Researching the history of one's home can become an absorbing passion because of the inevitable involvement with the characters who once lived in the house and with whom one is inexorably linked. It is impossible to anticipate just who we will meet during the course of our research, but whether we love them or loathe them, we will never be indifferent to them. Their lives are examined and scrutinised by us for clues to their character and habits, in an attempt to get to know and understand them and the era that they lived in.
Inhabiting a space - a house - once filled by another, no matter how long ago, seems to lend an intimacy and a perceived familiarity to the relationship. These people we seek to discover are not long-lost relatives, but neither are they creatures of fiction. They lived and breathed, laughed and cried, suffered and triumphed within the walls where we now do the same and continue the great cycle of life.
Judith Kinghorn
September 2004
It is thanks to Mr Laverty, the Rector of All Saints' Church in Headley for some fifty-six years from 1872 to 1928, that I was able to discover so much about the early history of the house and its occupants.
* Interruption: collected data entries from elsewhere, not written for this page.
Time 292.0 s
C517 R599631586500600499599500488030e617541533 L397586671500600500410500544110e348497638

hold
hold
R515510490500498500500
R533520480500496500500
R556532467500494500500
Wallis Hay Laverty kept copious handwritten notes on his parishioners, their activities and events in Headley during his incumbency. His fragile leather-bound notebooks are now in the Surrey History Centre at Woking, and it was there that I first read about "The Chalet" and my story began to emerge.
The diaries of Harriette Hubbuck, written between 1898 and 1935 when she lived in Pinehurst, were also invaluable to me and provided a backdrop to early nineteenth century Headley village life.
Long before Mr Laverty and Harriette came to my aid, I had tracked down Patrick Trollope, now living in Suffolk, and he came to visit the house in September 2002 - over sixty years after he had left his childhood home. Patrick's personal recollections and photographs furnished me with rich detail about life at Windridge for a child between the 1920s and 30s.
My sincere thanks also to
The Royal Institute of British Architects and The British Architectural Library, Hampshire Record Office, Surrey History Centre, West Sussex Record Office, and Haslemere Museum Library with especial thanks to Greta Turner.
Mrs Sweeney, Vice Consul at the British Consular Section of the British Embassy in Rome.
Jeremy Whitaker, who helped me so much with the I'Anson history, entrusted me with his family photograph albums and allowed me to reproduce them in this book.
Rodney and Stephen Hubbuck, who very kindly allowed me unlimited access to their grandmother, Harriette Hubbuck's, diaries and to reproduce their family photographs.
I am grateful to John Owen Smith for his input, unwavering interest and support with this project, and also to Joyce Stevens, Mary and David Fawcett, Anthony Williams, Sue Golding, Bill Glover, Sue Allden, Mrs Marguerita Stapleton in Dorset and Philip Bergqvist for their help.
Finally, thanks to my family, especially my parents, my husband Jeremy and my children Max and Arabella.